Am Folgemorgen schäle ich mich müde mit Muskelkater in den Waden aus dem Bett. War der Drehwahnsinn real oder nur ein wilder Traum? Beamen wir uns mal in die wahrhaftige Vorweihnachtszeit und werfen einen Blick in das mittlerweile veröffentlichte Musikvideo. Für den Bruchteil einer Sekunde glaube ich, eine ausgesprochen attraktive Trompeterin mit Wellenfrisur und gequältem „Nehmt-mir-endlich-diese-Waffen-an-Schuhen ab-Blick“ entdeckt zu haben. Mein Name hingegen taucht im Abspann nicht unter den Darstellern auf. Was in dieser ominösen Nacht wirklich geschehen ist, bleibt das Geheimnis der Weihnacht…

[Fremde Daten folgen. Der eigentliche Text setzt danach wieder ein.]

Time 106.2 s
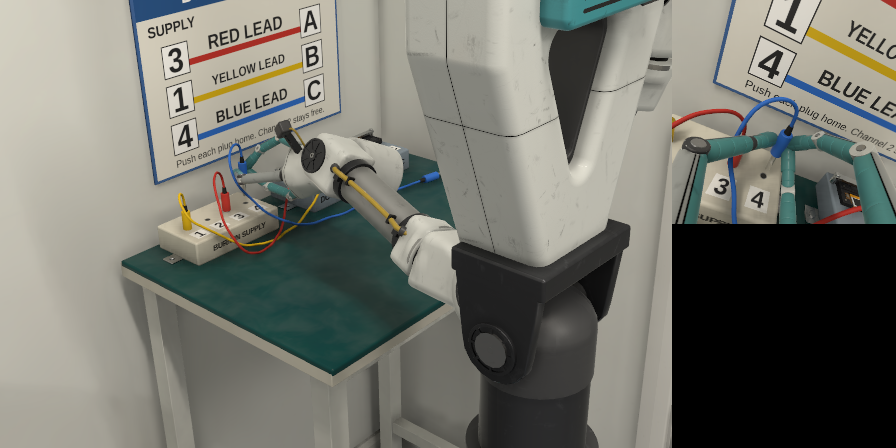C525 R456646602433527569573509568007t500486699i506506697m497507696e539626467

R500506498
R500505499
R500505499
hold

Mittlerweile besuchte ich im Advent wieder die besagte – diesmal ganz ohne Watte und Schaum – verschneite Marktgemeinde und erlebte wahrlich wunderliche Dinge in einem Postamt, das keines sein wollte. Aber dazu mehr – Achtung: Cliffhanger – in einem Jahr…

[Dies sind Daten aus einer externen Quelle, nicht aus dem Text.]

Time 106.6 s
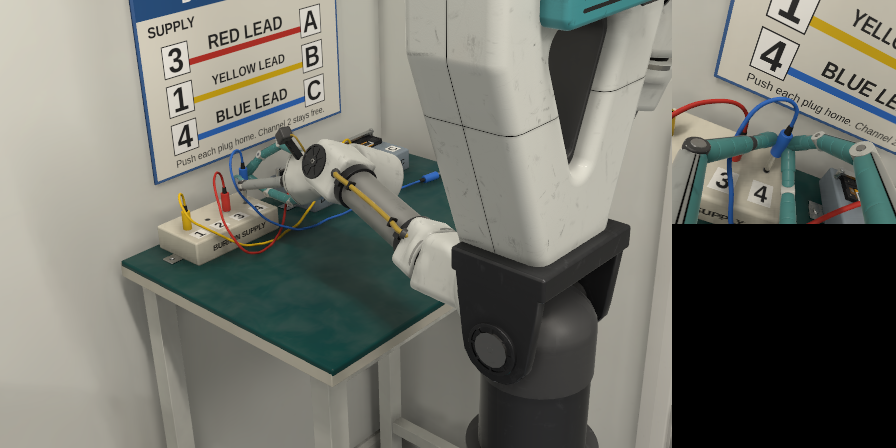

Im Namen des Klassik-begeistert-Teams wünsche ich allen eine ruhige, besinnliche oder je nach Gusto auch wilde Weihnachtszeit.
Petra Spelzhaus, 24. Dezember 2022, für
klassik-begeistert.de und klassik-begeistert.at
Spontan sprang Dr. Petra Spelzhaus, Jahrgang 1972 und wohnhaft in München, bei der Jazzahead 2019 für eine erkrankte Kollegin ein und berichtete vom Partnerland Norwegen für klassik-begeistert.de. Ehe sie sich versah, war sie Autorin. Sie qualifizierte sich schon früh für die Musiksparte, kannte sie doch bereits alle Komponisten ihres Quartett-Kartenspiels auswendig, noch bevor sie richtig sprechen konnte. Schweißtreibende Jahre folgten beim Versuch diverse Instrumente spielen zu lernen. Als Jugendliche traf sie ihre große Liebe, die Trompete. Nach zunächst klassisch geprägter Ausbildung stieß sie auf Jazz- und Weltmusik. Es fiel ihr wie Schuppen von den Ohren: „Ich will musikalisch frei sein und improvisieren.“ Namhafte Professoren unterstützen sie bei dem nahezu unmöglichen Unterfangen. Getreu ihrem Motto „Life is Jazz“ möchte die ganzheitlich tätige Ärztin Auge und Ohr auf Klassik-begeistert für die Jazzmusik öffnen. In der Kolumne „Dr. Spelzhaus Spezial“ informiert sie from time to time über Medizin und Musik.